More than 100,000 civil servants are set to walk out on the same day as the Budget across scores of Government departments, a union has announced.
The Public and Commercial Services (PCS) union said its members would stage the industrial action on March 15, the same day as the Spring Budget, in an effort to exert “significant pressure” on the Government.
It marks an escalation in the dispute over pay and conditions after members of the union joined in strikes on February 1, which also involved teachers, university staff and train drivers.
PCS general secretary Mark Serwotka said: “Rishi Sunak doesn't seem to understand that the more he ignores our members' demands for a pay rise to get them through the cost-of-living crisis, the more angry and more determined he makes them.
“PCS members are suffering a completely unacceptable decline in their pay. By April, one third of HMRC staff, for example, will be earning just the minimum wage, and 40,000 civil servants have used a food bank.
“It's an appalling way for the Government to treat its own workforce. Rishi Sunak can end this dispute tomorrow if he puts more money on the table.
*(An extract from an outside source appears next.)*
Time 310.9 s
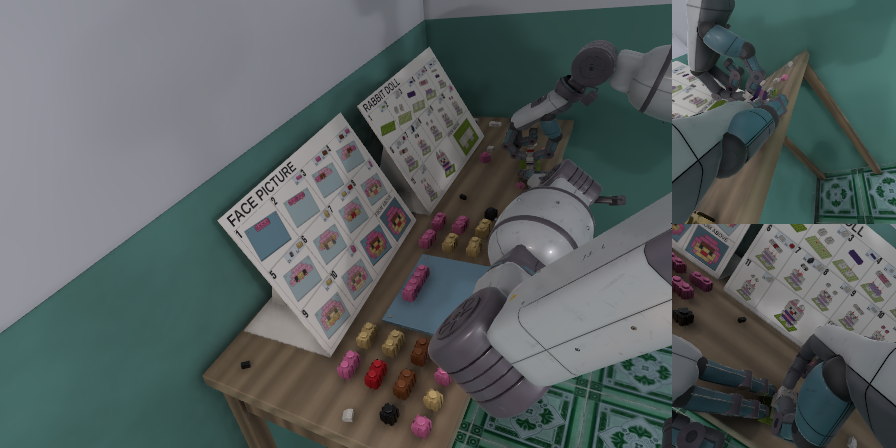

If he refuses to do that, more action is inevitable.”
A further 33,000 PCS members are being balloted across a number of Government employers to join the strike.
The union, the biggest within the civil service, is asking for a 10% pay rise, no job cuts and for planned cuts to redundancy payments to be scrapped.
A Government spokesperson has previously claimed the demand would cost an “unaffordable” £2.4 billion, saying the focus “must be on bringing down inflation to ease the pressure on households across the country, protecting the vulnerable and rebuilding our economy”.
Members of the NEU teachers’ union in England and Wales are also planning to go on strike on March 15 and 16.